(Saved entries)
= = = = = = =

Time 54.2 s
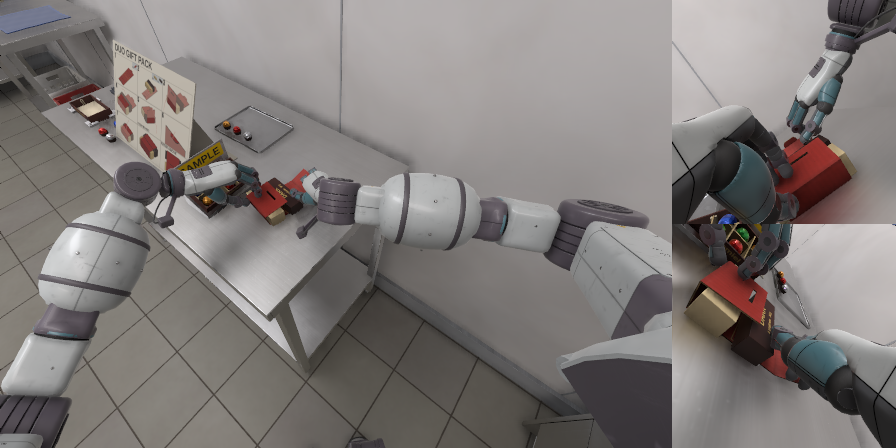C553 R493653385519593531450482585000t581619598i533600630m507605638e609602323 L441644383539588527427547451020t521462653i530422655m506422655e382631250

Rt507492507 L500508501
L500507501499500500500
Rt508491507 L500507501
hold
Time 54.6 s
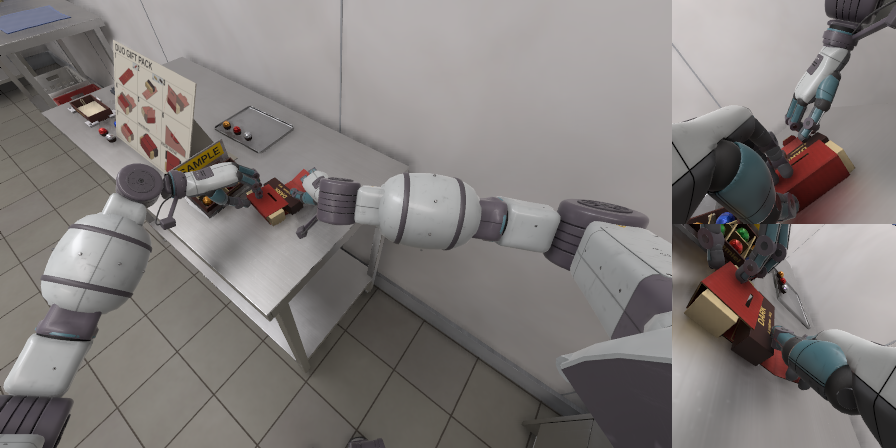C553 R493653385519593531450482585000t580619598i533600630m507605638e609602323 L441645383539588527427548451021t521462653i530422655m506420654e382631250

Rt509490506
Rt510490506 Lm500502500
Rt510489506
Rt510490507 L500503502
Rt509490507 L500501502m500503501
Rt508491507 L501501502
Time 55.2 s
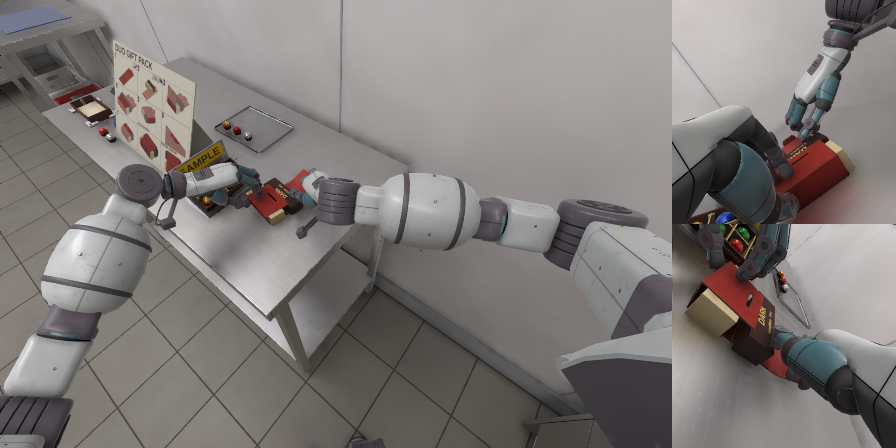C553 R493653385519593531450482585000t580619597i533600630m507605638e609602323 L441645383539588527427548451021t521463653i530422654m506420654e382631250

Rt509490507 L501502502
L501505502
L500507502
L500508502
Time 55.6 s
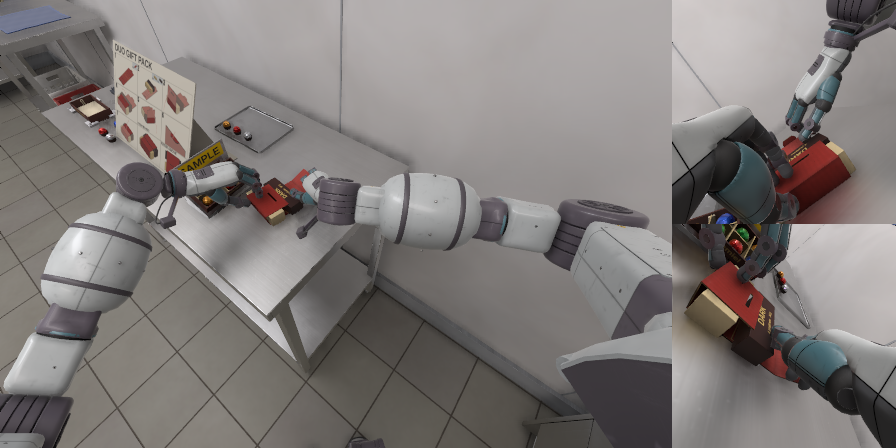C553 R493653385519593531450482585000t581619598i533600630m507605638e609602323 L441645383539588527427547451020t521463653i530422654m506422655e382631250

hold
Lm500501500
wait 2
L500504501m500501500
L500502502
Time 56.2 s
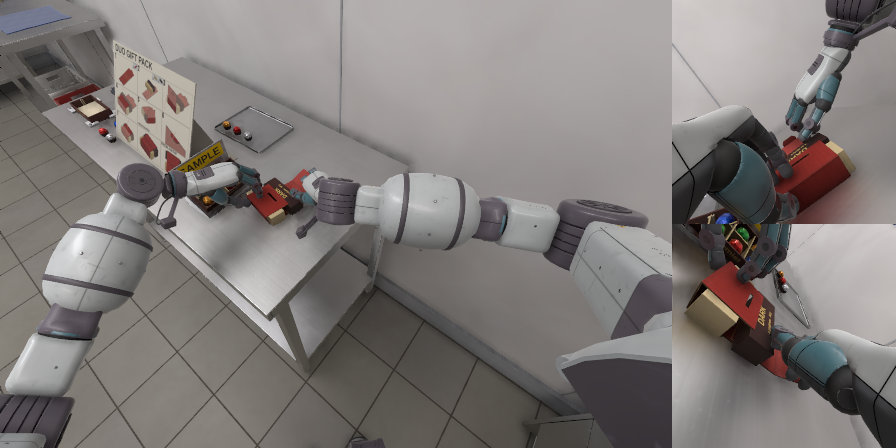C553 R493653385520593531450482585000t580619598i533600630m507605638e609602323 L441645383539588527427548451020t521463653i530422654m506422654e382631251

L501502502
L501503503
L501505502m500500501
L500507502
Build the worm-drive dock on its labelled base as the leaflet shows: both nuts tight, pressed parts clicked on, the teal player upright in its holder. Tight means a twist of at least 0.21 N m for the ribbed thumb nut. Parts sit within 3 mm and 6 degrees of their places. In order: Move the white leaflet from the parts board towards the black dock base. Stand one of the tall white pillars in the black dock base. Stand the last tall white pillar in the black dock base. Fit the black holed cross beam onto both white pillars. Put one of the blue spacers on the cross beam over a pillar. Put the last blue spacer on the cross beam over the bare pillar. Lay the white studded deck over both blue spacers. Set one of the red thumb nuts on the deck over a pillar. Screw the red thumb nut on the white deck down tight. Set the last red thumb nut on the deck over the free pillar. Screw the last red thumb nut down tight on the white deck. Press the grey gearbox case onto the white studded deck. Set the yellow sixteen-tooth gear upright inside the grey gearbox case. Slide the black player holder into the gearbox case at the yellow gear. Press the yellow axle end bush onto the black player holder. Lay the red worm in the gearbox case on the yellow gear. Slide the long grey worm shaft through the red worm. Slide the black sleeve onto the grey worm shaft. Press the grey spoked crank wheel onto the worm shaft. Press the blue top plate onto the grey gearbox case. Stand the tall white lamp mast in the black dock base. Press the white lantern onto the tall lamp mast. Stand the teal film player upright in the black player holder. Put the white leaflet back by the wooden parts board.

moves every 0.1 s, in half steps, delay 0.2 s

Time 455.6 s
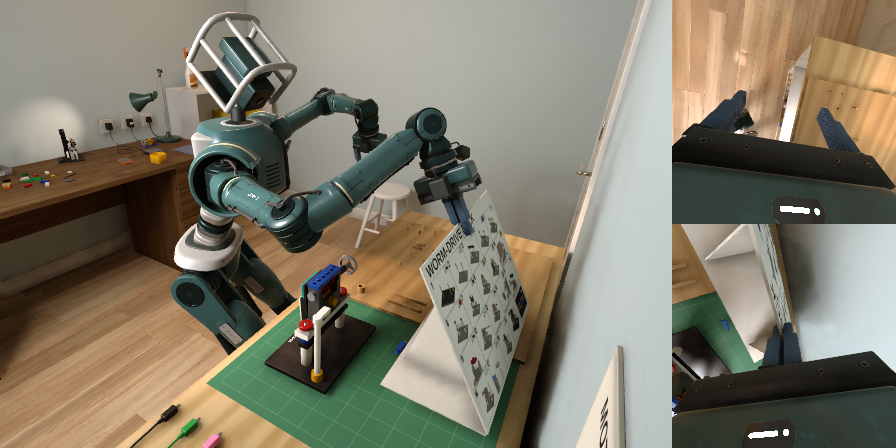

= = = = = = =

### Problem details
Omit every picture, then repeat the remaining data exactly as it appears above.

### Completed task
Time 54.2 s
C553 R493653385519593531450482585000t581619598i533600630m507605638e609602323 L441644383539588527427547451020t521462653i530422655m506422655e382631250

Rt507492507 L500508501
L500507501499500500500
Rt508491507 L500507501
hold
Time 54.6 s
C553 R493653385519593531450482585000t580619598i533600630m507605638e609602323 L441645383539588527427548451021t521462653i530422655m506420654e382631250

Rt509490506
Rt510490506 Lm500502500
Rt510489506
Rt510490507 L500503502
Rt509490507 L500501502m500503501
Rt508491507 L501501502
Time 55.2 s
C553 R493653385519593531450482585000t580619597i533600630m507605638e609602323 L441645383539588527427548451021t521463653i530422654m506420654e382631250

Rt509490507 L501502502
L501505502
L500507502
L500508502
Time 55.6 s
C553 R493653385519593531450482585000t581619598i533600630m507605638e609602323 L441645383539588527427547451020t521463653i530422654m506422655e382631250

hold
Lm500501500
wait 2
L500504501m500501500
L500502502
Time 56.2 s
C553 R493653385520593531450482585000t580619598i533600630m507605638e609602323 L441645383539588527427548451020t521463653i530422654m506422654e382631251

L501502502
L501503503
L501505502m500500501
L500507502
Build the worm-drive dock on its labelled base as the leaflet shows: both nuts tight, pressed parts clicked on, the teal player upright in its holder. Tight means a twist of at least 0.21 N m for the ribbed thumb nut. Parts sit within 3 mm and 6 degrees of their places. In order: Move the white leaflet from the parts board towards the black dock base. Stand one of the tall white pillars in the black dock base. Stand the last tall white pillar in the black dock base. Fit the black holed cross beam onto both white pillars. Put one of the blue spacers on the cross beam over a pillar. Put the last blue spacer on the cross beam over the bare pillar. Lay the white studded deck over both blue spacers. Set one of the red thumb nuts on the deck over a pillar. Screw the red thumb nut on the white deck down tight. Set the last red thumb nut on the deck over the free pillar. Screw the last red thumb nut down tight on the white deck. Press the grey gearbox case onto the white studded deck. Set the yellow sixteen-tooth gear upright inside the grey gearbox case. Slide the black player holder into the gearbox case at the yellow gear. Press the yellow axle end bush onto the black player holder. Lay the red worm in the gearbox case on the yellow gear. Slide the long grey worm shaft through the red worm. Slide the black sleeve onto the grey worm shaft. Press the grey spoked crank wheel onto the worm shaft. Press the blue top plate onto the grey gearbox case. Stand the tall white lamp mast in the black dock base. Press the white lantern onto the tall lamp mast. Stand the teal film player upright in the black player holder. Put the white leaflet back by the wooden parts board.

moves every 0.1 s, in half steps, delay 0.2 s

Time 455.6 s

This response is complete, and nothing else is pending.